Un adepte léger du bal grec
Comme très peu de choses se transmettent au fil des générations, presque rien, brides d’affection ou de haines, jugements hâtifs, stéréotypes même pas vérifiés, Cocteau a presque disparu des évaluations contemporaines, ne surnagent finalement que par quelques bons mots. Nous savons de moins en moins ce qui s’est passé, les figures, les subtilités, les coups. Un jeune homme d’aujourd’hui, par exemple, aura le plus grand mal à imaginer l’intensité du conflit religieux de l’entre-deux-guerres et de l’après-guerre. En lisant les Lettres au Castor (1), de Sartre, il découvrira avec stupeur un monument de perversité calculée : tout le contraire de l’image officielle, en somme. La révision du XXe siècle commence à peine, elle sera surprenante, désillusionnante. Tant mieux. Entrons-y.
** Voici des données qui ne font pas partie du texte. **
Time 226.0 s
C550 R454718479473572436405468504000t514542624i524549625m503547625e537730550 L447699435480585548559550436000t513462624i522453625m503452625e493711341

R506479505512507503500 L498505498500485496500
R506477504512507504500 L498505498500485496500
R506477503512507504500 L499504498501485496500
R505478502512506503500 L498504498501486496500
Cocteau est cette mobilité chatoyante et sérieuse qui a reçu de tout côté des excommunications répétées. On voit mal comment il aurait pu recevoir la bénédiction du pasteur Gide, sauf par instants, de façon tactique. On ne s’étonne pas de la proscription dont il a été l’objet de la part de la secte surréaliste. Faire adorer Osiris comme dieu noir par ce cavalier classique et désinvoltement moderne, par cet adepte léger du bal grec, était impossible. Breton, par ailleurs, ne badinait pas avec l’homosexualité, Aragon en sait quelque chose qui a préféré le long sacrifice communiste à l’aveu tout simple d’une innocente attraction. L’opium, la mode, Chanel, le Bœuf sur le toit, les ballets russes, Radiguet à contre-courant, le théâtre, la poésie presque n’importe comment dans le n’importe quoi, la conversion chez Maritain, la déconversion, les mains qui volent, l’amitié pour Maurice Sachs, Jean Marais, les enfants terribles, le sang d’un poète, la fidélité à Satie et Apollinaire, l’ange Heurtebise, Eurydice, le Sphinx, Œdipe, Orphée, – comment s’y retrouver ? Il est trop tard pour que les témoins vous racontent. D’ailleurs, tout le monde s’en moque. Tout cela est loin, très loin. Et pourtant. Chaque fois en pleine actualité si l’on veut. Changez les masques, c’est bien entendu toujours la même comédie qui se joue, et Cocteau est sans doute celui qui nous en dit le plus long sur ses coulisses. Le décorateur inlassable, c’est lui. L’irrationnel ? Il s’en mêle. Le classique à perpétuer ? Il s’y connaît. Hybride, hermaphrodite, il tire la morale de la fable folle. À la fin, il écrit comme Montaigne, auquel on revient toujours.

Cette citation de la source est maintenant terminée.